Doing some math and digging into the most basic of modern physics, Newton’s laws, the researchers found the solution to this violation. The light packets and atom both contain momentum, which is mathematically equal to mass times velocity. In high school physics, you always just keep the mass constant and only let the velocity change when calculating a change in momentum. But the researchers thought, well, what if they redo all of the physics of this situation, but allow the mass of the atom to change, too?
This, it turns out, resolves the paradox—the moving atom loses a tiny amount of mass through the emission of energy, eliminating the requirement for a velocity-dependent frictional force. Essentially, they came across Einstein’s most famous equation, E=mc^2, demonstrating that energy and mass are proportional using the basic laws of physics.

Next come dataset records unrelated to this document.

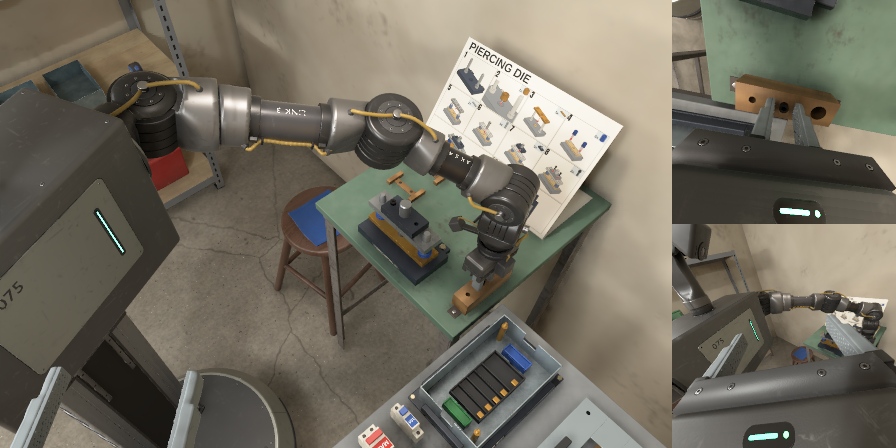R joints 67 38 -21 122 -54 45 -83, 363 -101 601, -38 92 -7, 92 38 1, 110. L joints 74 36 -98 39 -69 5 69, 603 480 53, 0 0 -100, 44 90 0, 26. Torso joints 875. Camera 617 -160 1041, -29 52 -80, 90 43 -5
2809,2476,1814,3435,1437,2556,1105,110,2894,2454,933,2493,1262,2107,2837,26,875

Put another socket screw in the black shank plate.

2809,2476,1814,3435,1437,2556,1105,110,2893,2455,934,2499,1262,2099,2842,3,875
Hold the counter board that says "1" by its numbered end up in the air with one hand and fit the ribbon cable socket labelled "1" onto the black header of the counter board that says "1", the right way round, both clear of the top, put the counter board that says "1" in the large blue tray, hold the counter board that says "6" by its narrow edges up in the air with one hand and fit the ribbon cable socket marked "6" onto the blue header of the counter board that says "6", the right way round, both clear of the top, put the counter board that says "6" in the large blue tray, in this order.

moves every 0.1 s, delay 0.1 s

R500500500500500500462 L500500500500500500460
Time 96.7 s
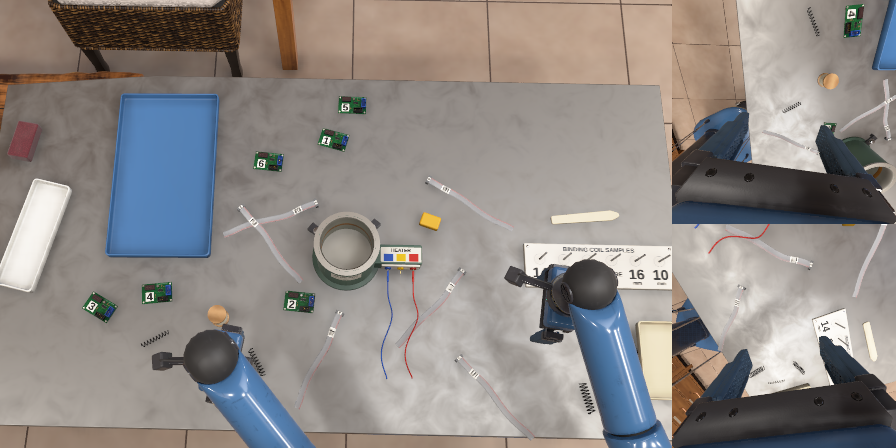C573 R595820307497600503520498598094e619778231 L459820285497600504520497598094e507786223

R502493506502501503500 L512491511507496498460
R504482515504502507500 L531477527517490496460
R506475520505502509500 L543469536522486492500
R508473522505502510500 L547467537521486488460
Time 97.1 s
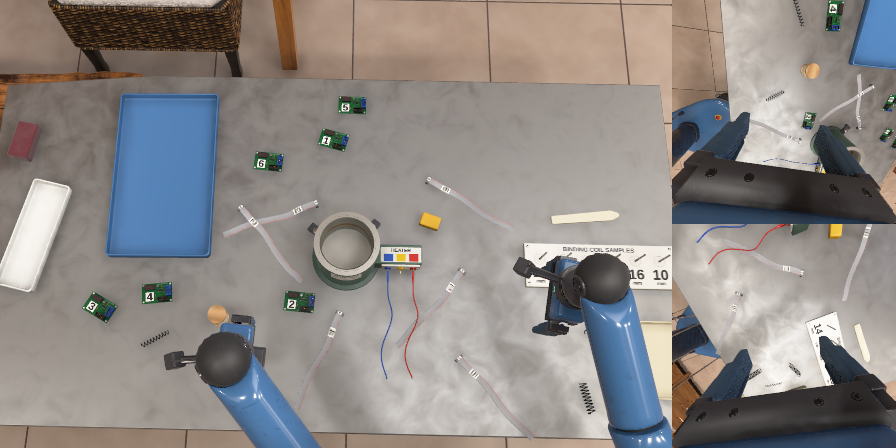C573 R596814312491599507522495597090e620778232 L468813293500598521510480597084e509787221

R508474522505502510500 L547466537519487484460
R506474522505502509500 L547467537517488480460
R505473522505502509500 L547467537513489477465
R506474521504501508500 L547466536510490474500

“We have employed an entirely non-relativistic analysis to arrive at a paradox the only resolution of which seems to imply the necessity of a central feature of special relativity,” according to the paper published last week in the Journal of Modern Optics. Basically, without using Einstein’s theory of special relativity, the researchers solved their paradox and simultaneously found that a core idea of relativity, that energy and mass are equivalent, pops out regardless.
The "Solving Mysterious Relativity Paradox" theory is a new derivation of the famous equation E=mc^2, which was originally proposed by Albert Einstein in his theory of special relativity. This theory aims to provide a deeper understanding of the relationship between energy and mass, and how it is affected by the principles of relativity.
This new derivation takes into account the concept of "hidden momentum," which was not included in Einstein's original equation. This hidden momentum accounts for the momentum of the electromagnetic field in addition to the momentum of the particles themselves. By including this hidden momentum, the equation becomes more accurate and can better explain certain phenomena.
This new derivation was discovered by a team of scientists who were studying the behavior of particles in high-energy collisions. Through their research, they were able to uncover the concept of hidden momentum and incorporate it into the equation, resulting in a more comprehensive and accurate understanding of the relationship between energy and mass.
This new derivation could potentially lead to a better understanding of the behavior of particles at high energies, which could have implications for fields such as particle physics, cosmology, and energy production. It could also lead to further developments in the study of relativity and potentially open up new avenues for research in this area.
As with any scientific theory, there may be limitations or areas that require further research and refinement. This new derivation is still in its early stages and will likely undergo further scrutiny and testing in the scientific community. Additionally, it may only apply to certain scenarios and may not be a universal explanation for all cases involving energy and mass.